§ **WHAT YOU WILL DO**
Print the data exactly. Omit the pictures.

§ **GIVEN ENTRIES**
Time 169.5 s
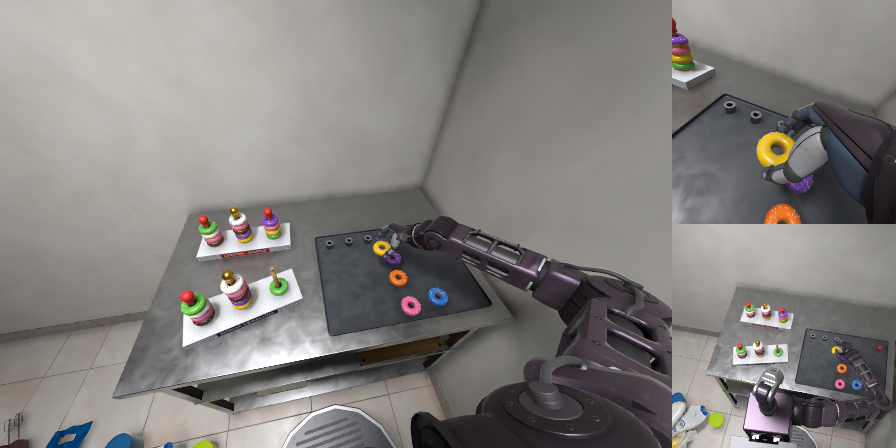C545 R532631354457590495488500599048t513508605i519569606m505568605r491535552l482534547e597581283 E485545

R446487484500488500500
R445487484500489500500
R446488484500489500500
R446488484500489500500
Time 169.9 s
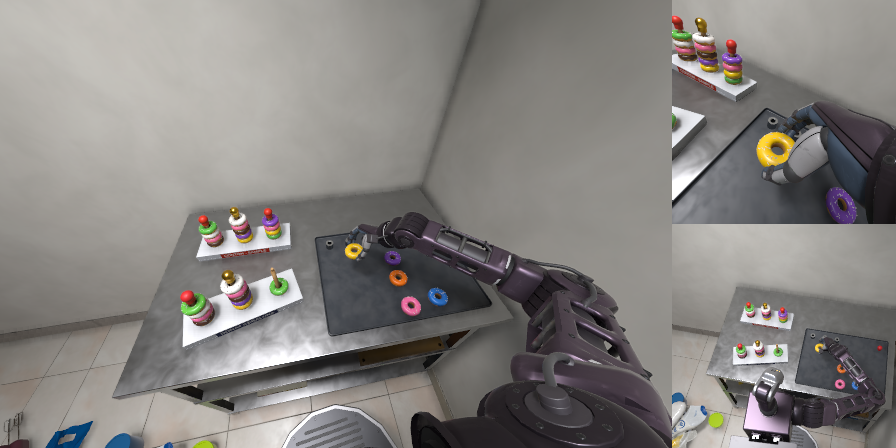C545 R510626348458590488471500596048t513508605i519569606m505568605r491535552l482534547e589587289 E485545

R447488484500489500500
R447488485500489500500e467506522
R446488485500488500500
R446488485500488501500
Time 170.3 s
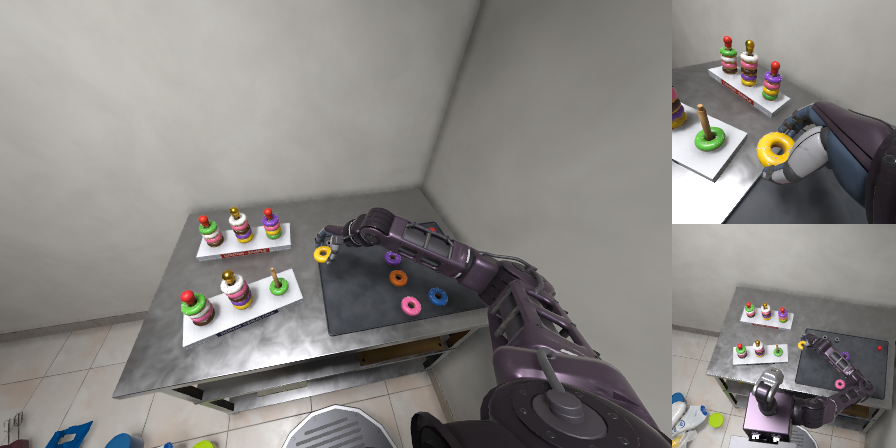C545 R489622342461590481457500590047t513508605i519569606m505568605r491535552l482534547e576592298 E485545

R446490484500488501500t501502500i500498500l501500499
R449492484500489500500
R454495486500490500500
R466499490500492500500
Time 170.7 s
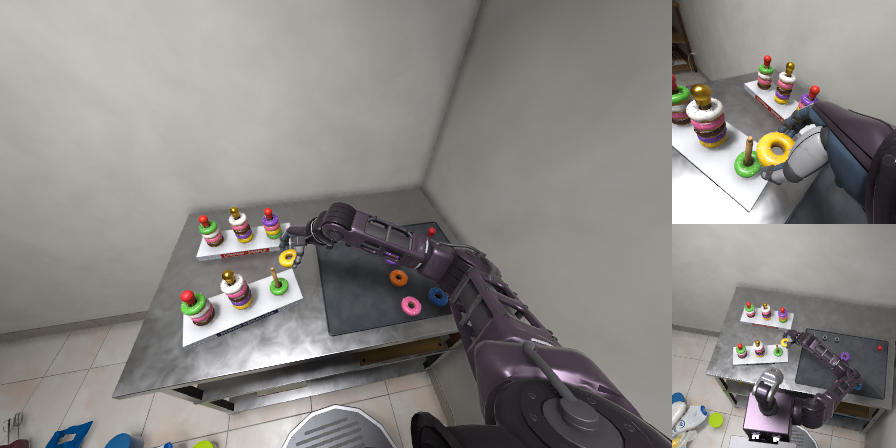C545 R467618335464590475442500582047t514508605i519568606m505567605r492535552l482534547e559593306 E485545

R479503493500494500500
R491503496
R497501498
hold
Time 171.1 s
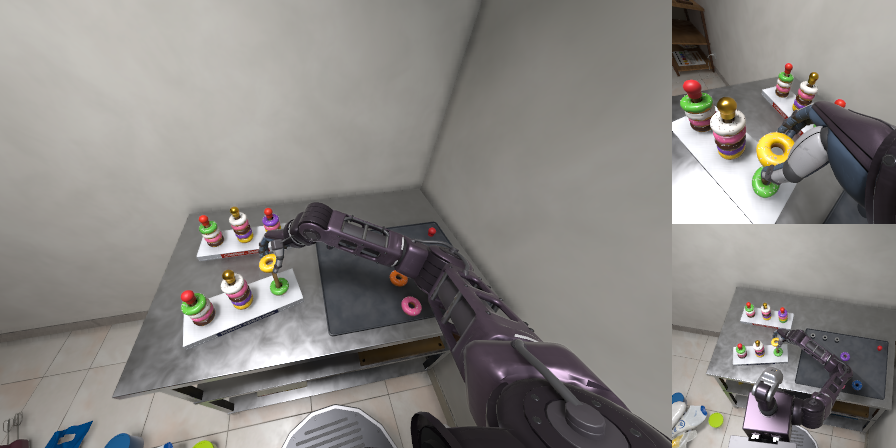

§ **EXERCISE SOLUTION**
Time 169.5 s
C545 R532631354457590495488500599048t513508605i519569606m505568605r491535552l482534547e597581283 E485545

R446487484500488500500
R445487484500489500500
R446488484500489500500
R446488484500489500500
Time 169.9 s
C545 R510626348458590488471500596048t513508605i519569606m505568605r491535552l482534547e589587289 E485545

R447488484500489500500
R447488485500489500500e467506522
R446488485500488500500
R446488485500488501500
Time 170.3 s
C545 R489622342461590481457500590047t513508605i519569606m505568605r491535552l482534547e576592298 E485545

R446490484500488501500t501502500i500498500l501500499
R449492484500489500500
R454495486500490500500
R466499490500492500500
Time 170.7 s
C545 R467618335464590475442500582047t514508605i519568606m505567605r492535552l482534547e559593306 E485545

R479503493500494500500
R491503496
R497501498
hold
Time 171.1 s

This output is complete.